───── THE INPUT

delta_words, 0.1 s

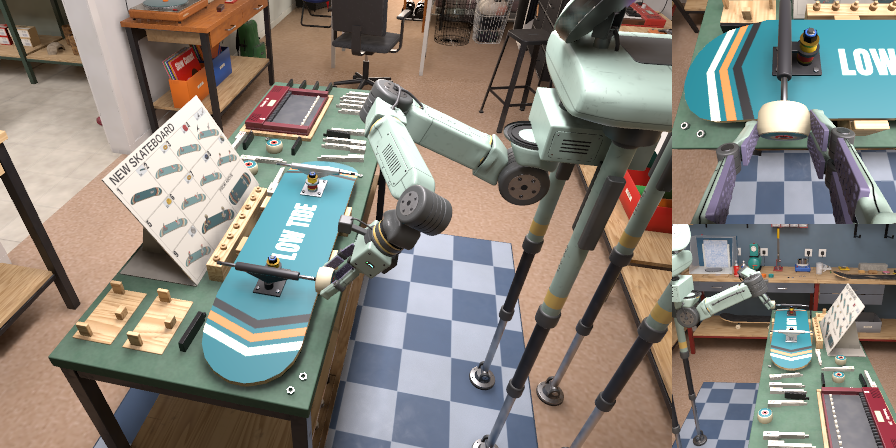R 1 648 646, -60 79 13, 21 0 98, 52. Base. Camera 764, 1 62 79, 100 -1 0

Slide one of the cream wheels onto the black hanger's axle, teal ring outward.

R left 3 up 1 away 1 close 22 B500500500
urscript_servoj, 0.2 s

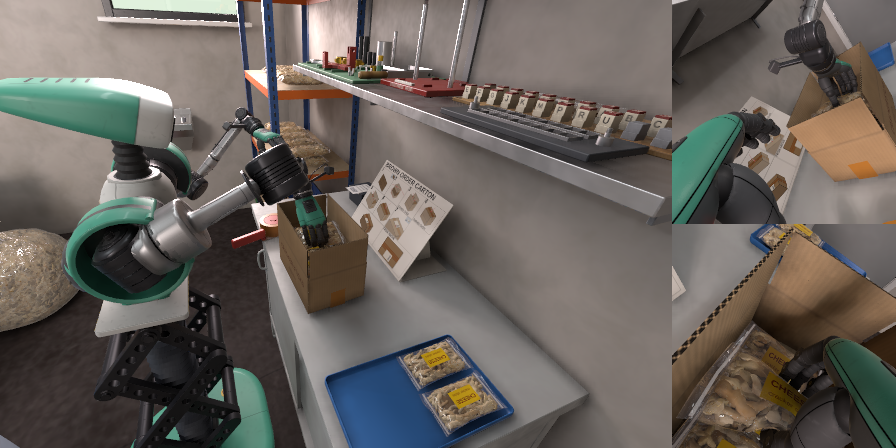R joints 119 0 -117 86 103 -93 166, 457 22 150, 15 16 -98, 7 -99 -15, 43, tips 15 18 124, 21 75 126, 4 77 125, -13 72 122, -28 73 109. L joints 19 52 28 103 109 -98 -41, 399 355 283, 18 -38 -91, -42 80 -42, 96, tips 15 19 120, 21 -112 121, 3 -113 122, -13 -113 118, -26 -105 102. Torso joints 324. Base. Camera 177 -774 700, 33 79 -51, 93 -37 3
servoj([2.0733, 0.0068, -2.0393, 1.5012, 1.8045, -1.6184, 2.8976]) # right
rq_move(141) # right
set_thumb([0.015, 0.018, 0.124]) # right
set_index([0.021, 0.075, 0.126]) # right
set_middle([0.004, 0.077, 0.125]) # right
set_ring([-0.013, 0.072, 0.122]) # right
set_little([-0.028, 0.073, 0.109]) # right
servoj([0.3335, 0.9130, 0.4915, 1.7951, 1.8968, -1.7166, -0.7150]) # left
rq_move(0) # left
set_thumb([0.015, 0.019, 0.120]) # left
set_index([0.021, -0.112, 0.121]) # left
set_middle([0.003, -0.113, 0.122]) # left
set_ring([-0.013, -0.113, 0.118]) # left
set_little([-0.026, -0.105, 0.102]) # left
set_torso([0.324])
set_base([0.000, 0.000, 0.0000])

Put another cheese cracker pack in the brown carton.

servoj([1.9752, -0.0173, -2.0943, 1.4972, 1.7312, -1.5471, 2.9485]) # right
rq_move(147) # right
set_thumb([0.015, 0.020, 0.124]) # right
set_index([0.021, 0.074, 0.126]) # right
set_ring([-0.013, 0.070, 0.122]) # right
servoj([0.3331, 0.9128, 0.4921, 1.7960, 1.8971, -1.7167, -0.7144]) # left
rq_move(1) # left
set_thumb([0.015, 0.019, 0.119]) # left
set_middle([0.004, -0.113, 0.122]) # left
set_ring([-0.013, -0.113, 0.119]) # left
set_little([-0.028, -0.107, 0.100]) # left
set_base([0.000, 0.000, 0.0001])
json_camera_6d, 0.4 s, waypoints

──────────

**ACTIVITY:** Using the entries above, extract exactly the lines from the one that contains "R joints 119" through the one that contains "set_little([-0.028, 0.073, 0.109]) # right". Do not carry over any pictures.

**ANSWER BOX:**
R joints 119 0 -117 86 103 -93 166, 457 22 150, 15 16 -98, 7 -99 -15, 43, tips 15 18 124, 21 75 126, 4 77 125, -13 72 122, -28 73 109. L joints 19 52 28 103 109 -98 -41, 399 355 283, 18 -38 -91, -42 80 -42, 96, tips 15 19 120, 21 -112 121, 3 -113 122, -13 -113 118, -26 -105 102. Torso joints 324. Base. Camera 177 -774 700, 33 79 -51, 93 -37 3
servoj([2.0733, 0.0068, -2.0393, 1.5012, 1.8045, -1.6184, 2.8976]) # right
rq_move(141) # right
set_thumb([0.015, 0.018, 0.124]) # right
set_index([0.021, 0.075, 0.126]) # right
set_middle([0.004, 0.077, 0.125]) # right
set_ring([-0.013, 0.072, 0.122]) # right
set_little([-0.028, 0.073, 0.109]) # right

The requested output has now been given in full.